For "/pages/kaskad/" there is references from the DB on the site from [ External links are visible to forum administrators only ] (after address active reference on Rus: "shema proezda" ). For the  "/pages/mega-instrument/ " - from [ External links are visible to forum administrators only ] - full reference with real path after "Internet address". For us second reference much more important because customers pay for it more...

XML-Sitemaps Support

There must be a way to find the page by clicking links, starting from homepage (this is how sitemap generator's crawler works - it cannot read the entries in database).

igors.kuvaga

Am I right that You are mentioned "homepage" as main page - [ External links are visible to forum administrators only ].
The situation is so that all references from the first level (from main page - [ External links are visible to forum administrators only ]) are OK. The problems begin from the 3rd - 4th level. May be I did the mistake to describe about DB - the references I wrote before is really clicable from the site (these pages are really exist - not created by the user asking)

XML-Sitemaps Support

The page can be at any "depth level" from homepage, i.e. it might take a number of clicks to get there and generator should include it in sitemap. Can you describe the path how the missing page can be reached, i.e. "open homepage", click "link X", then click "Y" etc?

igors.kuvaga

Sample which is indexed OK: [ External links are visible to forum administrators only ] -> top menue, second item (Rus text:) "Все рубрики" by the address: "www.abspb.ru/rubric.php" -> to heading (Rus text:) "ДЕТСКИЕ ТОВАРЫ: ИГРУШКИ, ИГРЫ" with address "[ External links are visible to forum administrators only ]" -> second company in the listing (Rus text:) "КАСКАД ООО" -> click to the name, go into - "[ External links are visible to forum administrators only ]" -> see address and click (Rus text:) "схема проезда"

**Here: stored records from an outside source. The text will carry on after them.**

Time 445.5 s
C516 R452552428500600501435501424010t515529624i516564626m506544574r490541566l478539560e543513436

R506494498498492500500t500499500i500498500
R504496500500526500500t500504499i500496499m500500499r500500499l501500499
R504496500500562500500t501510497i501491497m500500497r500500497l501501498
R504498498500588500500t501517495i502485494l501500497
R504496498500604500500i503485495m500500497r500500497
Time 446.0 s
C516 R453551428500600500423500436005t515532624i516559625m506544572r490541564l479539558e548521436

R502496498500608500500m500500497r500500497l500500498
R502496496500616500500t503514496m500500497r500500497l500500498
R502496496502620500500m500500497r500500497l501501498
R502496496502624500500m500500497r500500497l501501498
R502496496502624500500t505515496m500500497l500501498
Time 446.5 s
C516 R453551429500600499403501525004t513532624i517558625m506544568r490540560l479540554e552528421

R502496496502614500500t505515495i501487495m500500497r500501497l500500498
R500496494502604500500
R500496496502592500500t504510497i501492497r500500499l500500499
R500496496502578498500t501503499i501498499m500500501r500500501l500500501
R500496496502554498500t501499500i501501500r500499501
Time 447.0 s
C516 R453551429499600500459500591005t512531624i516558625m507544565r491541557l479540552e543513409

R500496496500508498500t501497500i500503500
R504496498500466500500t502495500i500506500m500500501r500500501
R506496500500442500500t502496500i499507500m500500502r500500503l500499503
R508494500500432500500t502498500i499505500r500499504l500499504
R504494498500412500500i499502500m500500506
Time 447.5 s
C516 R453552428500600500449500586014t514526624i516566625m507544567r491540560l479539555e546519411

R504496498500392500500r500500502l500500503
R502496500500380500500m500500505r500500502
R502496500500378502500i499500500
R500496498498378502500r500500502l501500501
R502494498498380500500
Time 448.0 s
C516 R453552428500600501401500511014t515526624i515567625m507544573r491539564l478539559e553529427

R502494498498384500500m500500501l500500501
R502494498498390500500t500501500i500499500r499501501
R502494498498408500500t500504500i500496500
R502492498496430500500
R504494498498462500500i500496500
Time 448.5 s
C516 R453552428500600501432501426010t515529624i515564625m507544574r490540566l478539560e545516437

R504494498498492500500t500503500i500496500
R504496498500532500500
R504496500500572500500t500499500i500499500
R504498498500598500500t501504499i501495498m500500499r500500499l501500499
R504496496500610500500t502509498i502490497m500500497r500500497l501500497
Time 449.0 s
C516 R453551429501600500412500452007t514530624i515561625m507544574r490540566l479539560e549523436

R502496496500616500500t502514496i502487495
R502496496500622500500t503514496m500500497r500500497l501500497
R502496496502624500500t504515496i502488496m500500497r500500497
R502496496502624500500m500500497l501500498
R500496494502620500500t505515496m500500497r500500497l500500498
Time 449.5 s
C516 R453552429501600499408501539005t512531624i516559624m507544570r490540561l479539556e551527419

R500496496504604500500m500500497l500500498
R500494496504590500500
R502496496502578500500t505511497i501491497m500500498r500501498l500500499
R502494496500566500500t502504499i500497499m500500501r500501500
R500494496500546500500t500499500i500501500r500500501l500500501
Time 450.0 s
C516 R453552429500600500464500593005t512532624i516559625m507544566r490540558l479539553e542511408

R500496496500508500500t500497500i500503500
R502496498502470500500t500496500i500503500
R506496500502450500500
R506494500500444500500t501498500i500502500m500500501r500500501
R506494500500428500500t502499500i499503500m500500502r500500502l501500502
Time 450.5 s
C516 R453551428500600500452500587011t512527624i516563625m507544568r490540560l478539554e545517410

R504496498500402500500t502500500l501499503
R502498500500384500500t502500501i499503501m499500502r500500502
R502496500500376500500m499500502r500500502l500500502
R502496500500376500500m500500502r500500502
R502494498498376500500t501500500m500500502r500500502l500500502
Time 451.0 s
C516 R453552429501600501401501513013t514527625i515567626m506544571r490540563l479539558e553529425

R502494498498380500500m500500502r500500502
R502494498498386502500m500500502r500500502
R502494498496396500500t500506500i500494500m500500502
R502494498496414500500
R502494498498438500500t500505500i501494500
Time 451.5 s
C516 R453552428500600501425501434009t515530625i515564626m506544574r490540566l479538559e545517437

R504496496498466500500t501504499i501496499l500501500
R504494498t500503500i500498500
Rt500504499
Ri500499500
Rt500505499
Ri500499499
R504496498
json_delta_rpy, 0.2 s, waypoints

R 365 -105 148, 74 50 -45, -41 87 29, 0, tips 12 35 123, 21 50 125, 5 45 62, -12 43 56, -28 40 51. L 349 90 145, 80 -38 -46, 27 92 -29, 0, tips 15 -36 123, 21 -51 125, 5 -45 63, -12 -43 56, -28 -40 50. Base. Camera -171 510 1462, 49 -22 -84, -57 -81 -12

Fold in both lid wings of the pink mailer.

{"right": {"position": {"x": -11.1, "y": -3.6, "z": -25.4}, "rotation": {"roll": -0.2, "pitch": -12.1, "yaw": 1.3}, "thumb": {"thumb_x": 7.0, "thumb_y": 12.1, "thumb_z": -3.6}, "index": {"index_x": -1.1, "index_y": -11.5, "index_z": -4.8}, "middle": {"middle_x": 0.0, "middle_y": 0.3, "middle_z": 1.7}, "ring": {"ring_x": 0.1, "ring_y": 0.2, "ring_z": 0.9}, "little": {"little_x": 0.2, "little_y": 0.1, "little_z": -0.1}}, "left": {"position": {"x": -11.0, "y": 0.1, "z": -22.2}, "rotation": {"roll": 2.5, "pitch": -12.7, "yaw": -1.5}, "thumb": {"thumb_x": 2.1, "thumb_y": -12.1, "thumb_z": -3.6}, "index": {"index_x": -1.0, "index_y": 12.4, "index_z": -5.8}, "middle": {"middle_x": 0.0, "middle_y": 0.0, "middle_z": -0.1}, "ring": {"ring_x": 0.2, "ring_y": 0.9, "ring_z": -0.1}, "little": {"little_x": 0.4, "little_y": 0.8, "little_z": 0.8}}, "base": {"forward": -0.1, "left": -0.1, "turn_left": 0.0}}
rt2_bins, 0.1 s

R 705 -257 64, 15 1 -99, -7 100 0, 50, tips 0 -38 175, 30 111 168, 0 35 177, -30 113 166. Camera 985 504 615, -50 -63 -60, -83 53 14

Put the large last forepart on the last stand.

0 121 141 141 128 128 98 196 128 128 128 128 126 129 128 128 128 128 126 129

Sample2 - not indexed: [ External links are visible to forum administrators only ] -> top menue, second item (Rus text:) "Все рубрики" by the address: "www.abspb.ru/rubric.php" -> to heading (Rus text:) "ИНСТРУМЕНТ" to "[ External links are visible to forum administrators only ]" -> third company (Rus text:) "МЕГАИНСТРУМЕНТ ООО" -> go into to "[ External links are visible to forum administrators only ]", reference named (Rus text:) "Адрес в Internet:" with direct address of the page - [ External links are visible to forum administrators only ]

XML-Sitemaps Support

I see that first link is included in sitemap:

<url>
       <loc>http://***/pages/kaskad/index.htm</loc>
       <lastmod>2011-09-14T15:02:08+00:00</lastmod>
       <changefreq>daily</changefreq>
       <priority>0.4096</priority>
  </url>


The second one has "nofollow" attribute in the <a> tag:
<a rel="nofollow" target="_blank" href="http://***/pages/mega-instrument/">

igors.kuvaga

Thanks for the testing! We try to improve the situation and I will check the numbers again.

igors.kuvaga

Dear sir! Excuse us for the long time improvement but it was depends not only for us... We did the advise You made - thanks a lot! But still the number of Pages indexed (now 58367) is less than crawled (now 115554), remind You our address: [ External links are visible to forum administrators only ]
Is it possible to find which pages are not indexed after crawling? Thats so big number - I can't find the problem to inprove the situation...Please, advise.

XML-Sitemaps Support

Please try to re-download generator package (using the same link) - it will show the list of URLs that were crawled but not added in sitemap.